On June 2nd, President Trump signed an Executive Order on AI in the National Security Enterprise, establishing a voluntary framework where AI developers can give the government up to 30 days to review advanced models before public release.

Key points:

  • Voluntary, not mandatory — companies choose to participate
  • Focused on cybersecurity and national security applications
  • Google, Microsoft, and xAI already agreed to share early model access with the government
  • OpenAI and Anthropic had previously reached similar agreements with the Pentagon

The CFR analysis calls it a signal that the administration is shifting from pure deregulation toward light-touch oversight. Whether this actually constrains frontier AI development or just creates a review bottleneck remains to be seen.

The Bigger Picture

This week’s moves reveal three macro trends:

  1. Vertical integration is accelerating. Microsoft building its own models, Anthropic going public to fund independence — nobody wants to depend on anyone else’s API.

  2. The coding agent is the new browser. It’s the interface through which developers interact with AI, and every major player is fighting to own that layer. The model matters less than the workflow integration.

  3. Pricing models are being stress-tested. GitHub’s shift to usage-based billing, Anthropic holding prices steady on Opus 4.8, Microsoft bundling MAI-Code-1-Flash into existing Copilot plans — the economics of AI coding tools are still being figured out.

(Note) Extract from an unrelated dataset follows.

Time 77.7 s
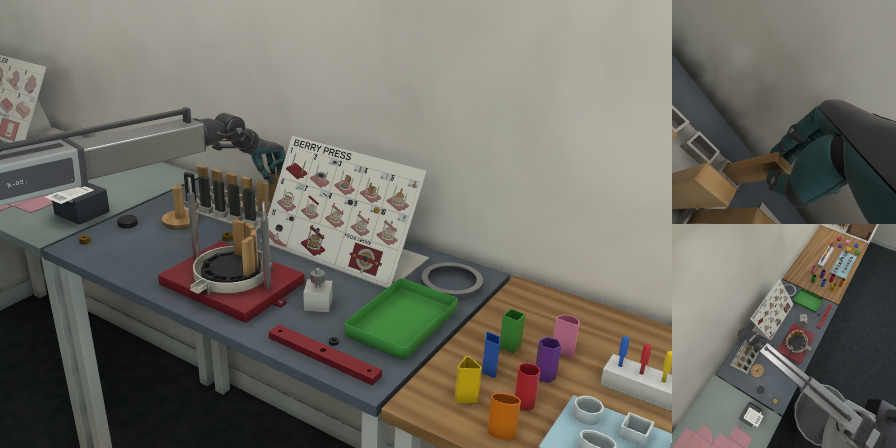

The indie/open-source coding agent community faces an existential question: can you compete when Microsoft, Anthropic, OpenAI, and Google are all building agents with the full weight of their platforms behind them?

The answer, for now, is yes — because open-source agents like Cline offer something the big players can’t: model agnosticism, local execution, and zero vendor lock-in. But the window might be narrowing.